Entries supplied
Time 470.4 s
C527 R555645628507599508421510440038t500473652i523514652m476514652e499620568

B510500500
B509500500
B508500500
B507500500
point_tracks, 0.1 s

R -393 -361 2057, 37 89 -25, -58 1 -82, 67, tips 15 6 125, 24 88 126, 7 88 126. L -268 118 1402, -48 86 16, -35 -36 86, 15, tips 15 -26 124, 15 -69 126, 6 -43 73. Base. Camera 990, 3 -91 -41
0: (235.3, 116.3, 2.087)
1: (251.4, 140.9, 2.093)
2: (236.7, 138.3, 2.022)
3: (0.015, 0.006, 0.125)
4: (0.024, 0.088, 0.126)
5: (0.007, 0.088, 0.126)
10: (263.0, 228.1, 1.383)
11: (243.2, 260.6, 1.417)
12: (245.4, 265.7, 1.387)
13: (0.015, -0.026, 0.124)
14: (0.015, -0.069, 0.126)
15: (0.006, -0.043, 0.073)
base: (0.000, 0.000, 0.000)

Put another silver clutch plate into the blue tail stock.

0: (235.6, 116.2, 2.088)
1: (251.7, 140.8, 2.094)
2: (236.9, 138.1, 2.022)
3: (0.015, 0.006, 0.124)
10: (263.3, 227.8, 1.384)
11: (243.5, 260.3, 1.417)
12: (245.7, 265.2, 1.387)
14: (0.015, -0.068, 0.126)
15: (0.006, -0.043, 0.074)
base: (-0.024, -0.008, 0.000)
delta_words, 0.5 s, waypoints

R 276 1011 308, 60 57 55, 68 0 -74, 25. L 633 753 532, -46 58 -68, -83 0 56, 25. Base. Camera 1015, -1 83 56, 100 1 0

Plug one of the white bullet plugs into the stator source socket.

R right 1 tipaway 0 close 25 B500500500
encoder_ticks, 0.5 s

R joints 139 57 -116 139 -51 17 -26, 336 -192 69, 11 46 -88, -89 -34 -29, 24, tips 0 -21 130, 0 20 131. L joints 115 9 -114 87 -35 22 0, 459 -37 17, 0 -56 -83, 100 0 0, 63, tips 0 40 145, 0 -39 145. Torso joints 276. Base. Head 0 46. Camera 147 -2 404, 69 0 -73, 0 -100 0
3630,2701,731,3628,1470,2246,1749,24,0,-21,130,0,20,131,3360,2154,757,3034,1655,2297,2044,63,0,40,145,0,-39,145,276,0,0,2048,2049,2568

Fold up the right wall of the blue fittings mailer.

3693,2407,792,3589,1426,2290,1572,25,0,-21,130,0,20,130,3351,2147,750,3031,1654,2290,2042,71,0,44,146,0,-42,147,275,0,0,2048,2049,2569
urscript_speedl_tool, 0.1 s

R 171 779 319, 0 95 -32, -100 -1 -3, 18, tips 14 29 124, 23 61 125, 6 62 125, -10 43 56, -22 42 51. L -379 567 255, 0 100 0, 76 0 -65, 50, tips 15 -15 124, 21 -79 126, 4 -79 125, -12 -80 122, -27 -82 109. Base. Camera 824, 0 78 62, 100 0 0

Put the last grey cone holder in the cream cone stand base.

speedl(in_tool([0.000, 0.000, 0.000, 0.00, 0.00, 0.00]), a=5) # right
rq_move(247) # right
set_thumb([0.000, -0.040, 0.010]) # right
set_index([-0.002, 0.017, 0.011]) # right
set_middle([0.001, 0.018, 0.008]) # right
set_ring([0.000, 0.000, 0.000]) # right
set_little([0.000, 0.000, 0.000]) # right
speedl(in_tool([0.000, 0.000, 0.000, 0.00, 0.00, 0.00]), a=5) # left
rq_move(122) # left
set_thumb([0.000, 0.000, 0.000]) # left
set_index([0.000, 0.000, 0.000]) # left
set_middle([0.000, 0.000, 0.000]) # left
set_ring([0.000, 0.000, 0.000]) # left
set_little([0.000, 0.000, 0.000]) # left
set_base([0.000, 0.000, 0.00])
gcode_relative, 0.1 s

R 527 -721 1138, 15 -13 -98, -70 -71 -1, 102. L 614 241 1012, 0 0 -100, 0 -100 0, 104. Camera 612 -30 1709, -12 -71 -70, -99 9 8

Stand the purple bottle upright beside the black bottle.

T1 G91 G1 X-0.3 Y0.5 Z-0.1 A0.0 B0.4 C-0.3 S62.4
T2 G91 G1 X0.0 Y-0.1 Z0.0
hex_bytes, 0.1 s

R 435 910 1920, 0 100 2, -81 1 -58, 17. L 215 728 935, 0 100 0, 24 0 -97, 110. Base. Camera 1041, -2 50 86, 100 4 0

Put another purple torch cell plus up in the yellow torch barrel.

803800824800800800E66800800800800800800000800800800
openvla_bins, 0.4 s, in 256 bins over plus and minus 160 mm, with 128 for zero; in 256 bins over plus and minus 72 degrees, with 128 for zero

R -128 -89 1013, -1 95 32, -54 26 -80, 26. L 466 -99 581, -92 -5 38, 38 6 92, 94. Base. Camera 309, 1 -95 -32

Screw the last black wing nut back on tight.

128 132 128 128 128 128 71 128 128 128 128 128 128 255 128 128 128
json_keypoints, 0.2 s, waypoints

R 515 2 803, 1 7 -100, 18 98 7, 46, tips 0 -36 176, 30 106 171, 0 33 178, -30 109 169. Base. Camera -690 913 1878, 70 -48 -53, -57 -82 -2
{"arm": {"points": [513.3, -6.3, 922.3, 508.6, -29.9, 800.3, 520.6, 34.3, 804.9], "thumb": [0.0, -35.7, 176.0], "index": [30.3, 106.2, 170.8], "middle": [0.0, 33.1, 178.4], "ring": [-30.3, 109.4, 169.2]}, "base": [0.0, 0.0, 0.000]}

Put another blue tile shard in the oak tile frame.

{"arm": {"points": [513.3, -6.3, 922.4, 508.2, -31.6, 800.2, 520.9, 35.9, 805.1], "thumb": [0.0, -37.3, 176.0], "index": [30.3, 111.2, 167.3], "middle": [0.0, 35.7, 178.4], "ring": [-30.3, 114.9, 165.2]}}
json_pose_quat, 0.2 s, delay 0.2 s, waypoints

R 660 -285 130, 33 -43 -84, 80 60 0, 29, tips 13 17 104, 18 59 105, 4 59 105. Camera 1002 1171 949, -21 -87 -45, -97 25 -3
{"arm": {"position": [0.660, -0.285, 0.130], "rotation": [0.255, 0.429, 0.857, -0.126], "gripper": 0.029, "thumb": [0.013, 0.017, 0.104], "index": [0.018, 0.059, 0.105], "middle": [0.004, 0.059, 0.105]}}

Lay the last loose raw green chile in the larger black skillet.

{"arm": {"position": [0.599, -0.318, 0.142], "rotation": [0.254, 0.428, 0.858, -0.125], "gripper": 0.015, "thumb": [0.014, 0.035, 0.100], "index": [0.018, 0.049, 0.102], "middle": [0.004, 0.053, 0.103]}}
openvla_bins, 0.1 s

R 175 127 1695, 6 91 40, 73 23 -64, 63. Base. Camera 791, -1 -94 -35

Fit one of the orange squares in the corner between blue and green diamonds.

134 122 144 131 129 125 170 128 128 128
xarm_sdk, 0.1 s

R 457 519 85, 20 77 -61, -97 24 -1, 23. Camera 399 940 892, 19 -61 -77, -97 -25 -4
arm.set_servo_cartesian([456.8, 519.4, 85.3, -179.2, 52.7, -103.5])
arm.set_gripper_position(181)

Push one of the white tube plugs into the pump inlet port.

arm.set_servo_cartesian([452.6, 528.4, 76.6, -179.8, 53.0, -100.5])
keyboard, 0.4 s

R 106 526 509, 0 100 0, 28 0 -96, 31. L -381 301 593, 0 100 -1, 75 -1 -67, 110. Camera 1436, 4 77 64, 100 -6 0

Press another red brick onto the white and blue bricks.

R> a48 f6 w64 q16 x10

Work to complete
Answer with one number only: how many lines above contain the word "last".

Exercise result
3